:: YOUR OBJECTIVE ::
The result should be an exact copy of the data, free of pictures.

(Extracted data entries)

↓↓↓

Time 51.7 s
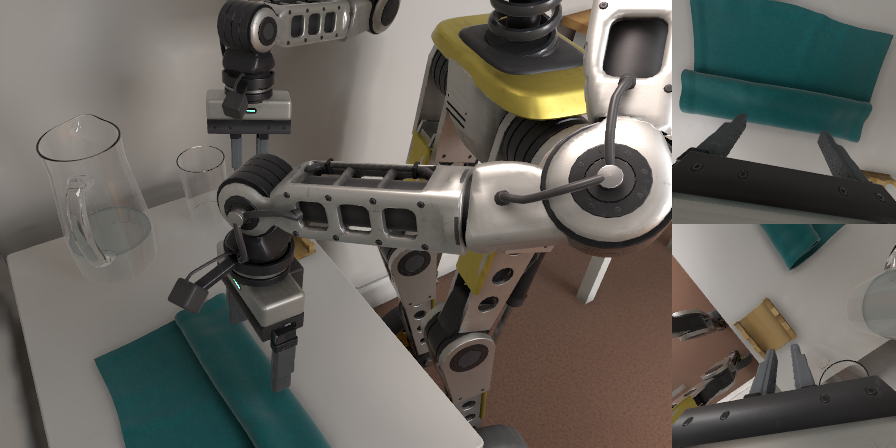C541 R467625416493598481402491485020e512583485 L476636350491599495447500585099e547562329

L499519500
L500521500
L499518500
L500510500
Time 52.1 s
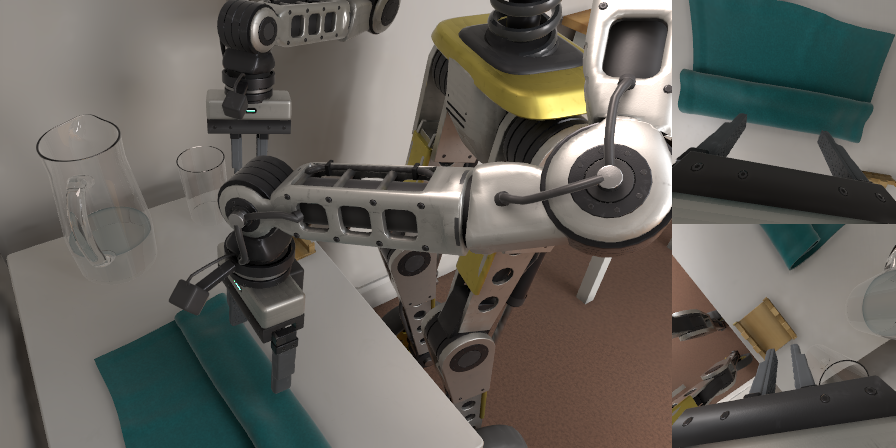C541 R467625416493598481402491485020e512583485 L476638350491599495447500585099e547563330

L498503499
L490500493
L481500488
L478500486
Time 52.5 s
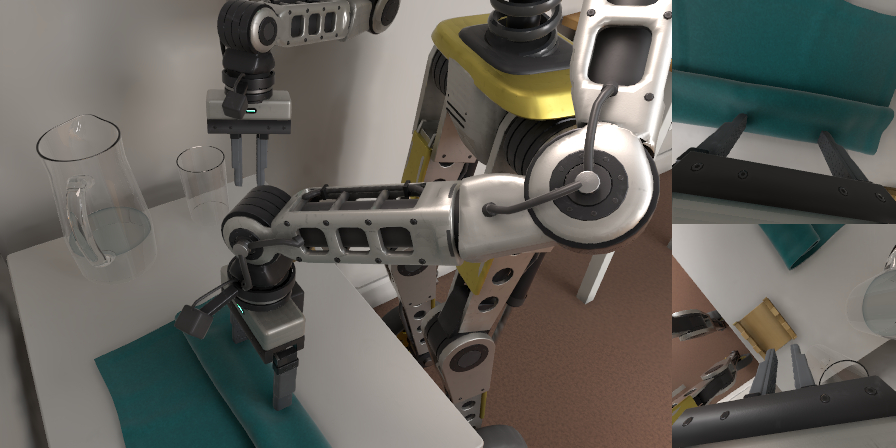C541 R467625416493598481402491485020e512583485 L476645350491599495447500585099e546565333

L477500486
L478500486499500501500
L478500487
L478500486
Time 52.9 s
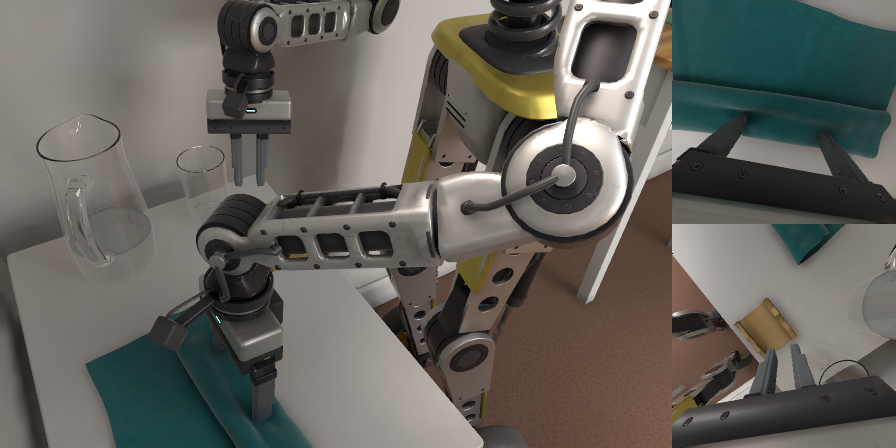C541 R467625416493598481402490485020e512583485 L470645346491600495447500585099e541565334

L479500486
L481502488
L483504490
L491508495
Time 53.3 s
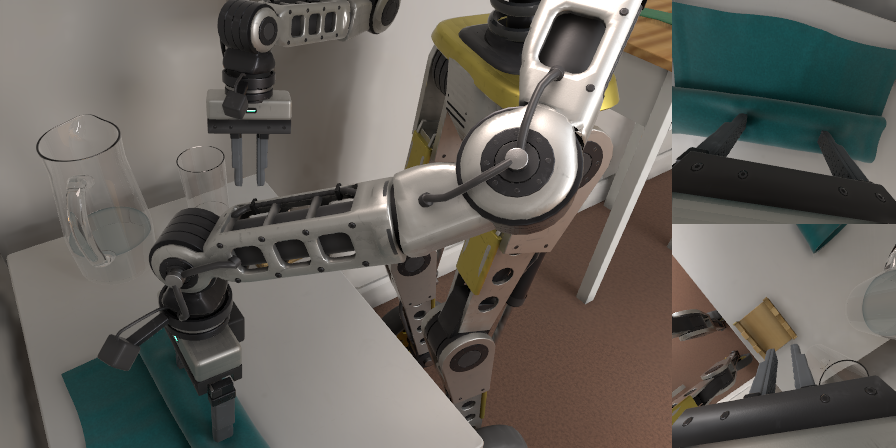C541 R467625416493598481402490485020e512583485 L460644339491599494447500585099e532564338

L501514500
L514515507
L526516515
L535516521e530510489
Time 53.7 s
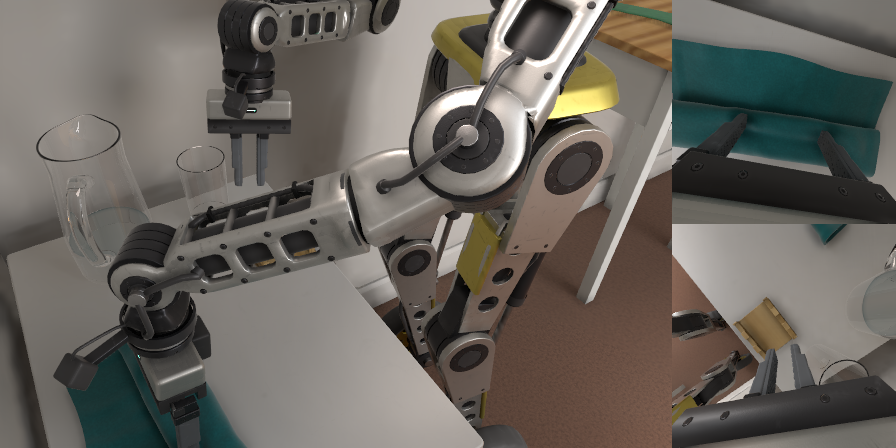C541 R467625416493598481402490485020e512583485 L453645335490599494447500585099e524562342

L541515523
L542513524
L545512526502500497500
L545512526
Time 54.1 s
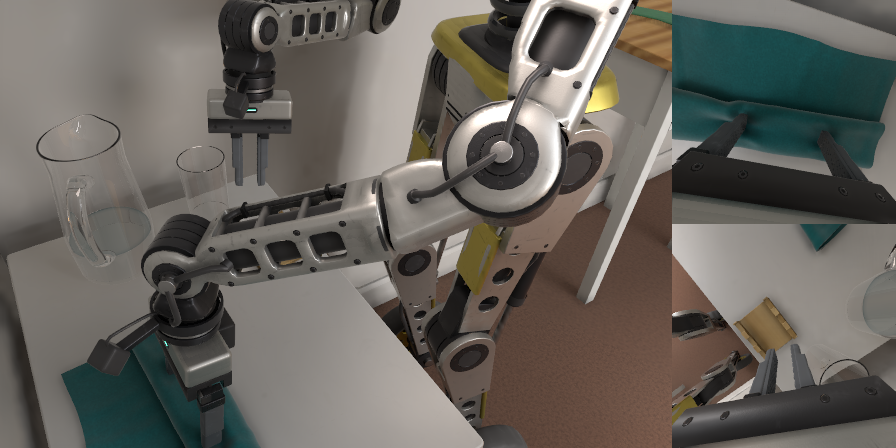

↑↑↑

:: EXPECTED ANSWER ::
Time 51.7 s
C541 R467625416493598481402491485020e512583485 L476636350491599495447500585099e547562329

L499519500
L500521500
L499518500
L500510500
Time 52.1 s
C541 R467625416493598481402491485020e512583485 L476638350491599495447500585099e547563330

L498503499
L490500493
L481500488
L478500486
Time 52.5 s
C541 R467625416493598481402491485020e512583485 L476645350491599495447500585099e546565333

L477500486
L478500486499500501500
L478500487
L478500486
Time 52.9 s
C541 R467625416493598481402490485020e512583485 L470645346491600495447500585099e541565334

L479500486
L481502488
L483504490
L491508495
Time 53.3 s
C541 R467625416493598481402490485020e512583485 L460644339491599494447500585099e532564338

L501514500
L514515507
L526516515
L535516521e530510489
Time 53.7 s
C541 R467625416493598481402490485020e512583485 L453645335490599494447500585099e524562342

L541515523
L542513524
L545512526502500497500
L545512526
Time 54.1 s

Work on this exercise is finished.